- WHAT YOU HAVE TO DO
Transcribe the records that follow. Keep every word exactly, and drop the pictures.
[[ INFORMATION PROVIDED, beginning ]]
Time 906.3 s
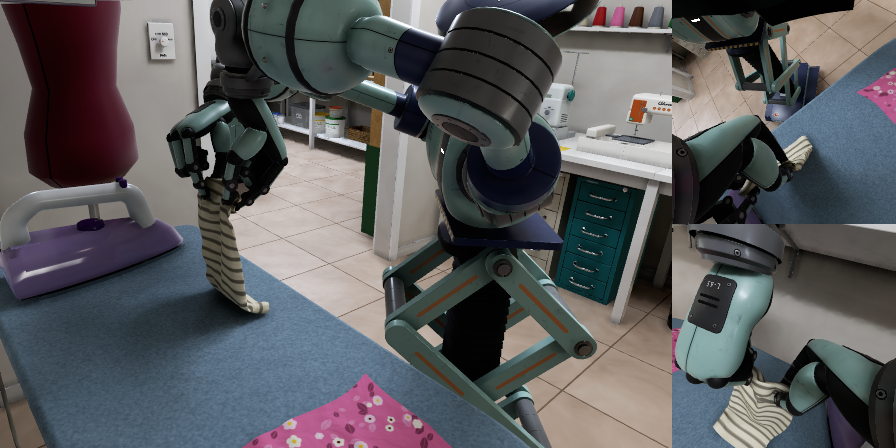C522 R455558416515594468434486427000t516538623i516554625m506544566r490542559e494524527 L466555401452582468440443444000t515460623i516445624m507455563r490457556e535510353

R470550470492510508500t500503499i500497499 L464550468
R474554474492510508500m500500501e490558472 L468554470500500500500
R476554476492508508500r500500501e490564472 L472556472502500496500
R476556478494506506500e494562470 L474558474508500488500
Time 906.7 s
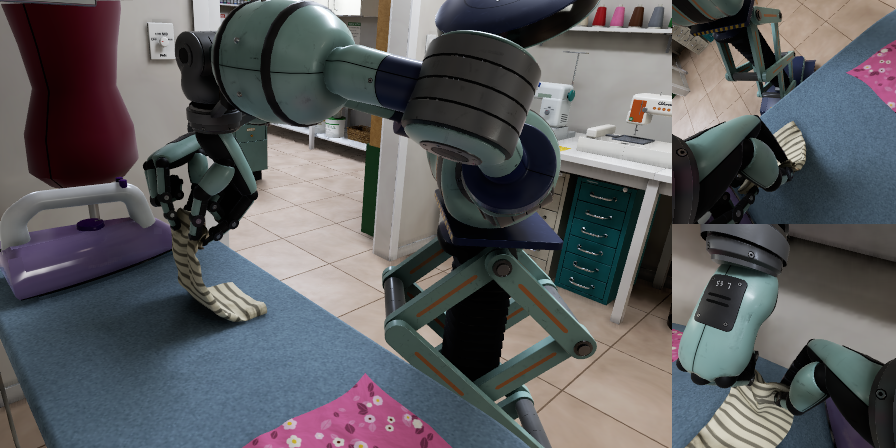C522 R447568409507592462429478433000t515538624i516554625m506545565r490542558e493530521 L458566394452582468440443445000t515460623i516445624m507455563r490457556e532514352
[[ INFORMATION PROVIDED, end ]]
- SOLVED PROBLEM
Time 906.3 s
C522 R455558416515594468434486427000t516538623i516554625m506544566r490542559e494524527 L466555401452582468440443444000t515460623i516445624m507455563r490457556e535510353

R470550470492510508500t500503499i500497499 L464550468
R474554474492510508500m500500501e490558472 L468554470500500500500
R476554476492508508500r500500501e490564472 L472556472502500496500
R476556478494506506500e494562470 L474558474508500488500
Time 906.7 s
C522 R447568409507592462429478433000t515538624i516554625m506545565r490542558e493530521 L458566394452582468440443445000t515460623i516445624m507455563r490457556e532514352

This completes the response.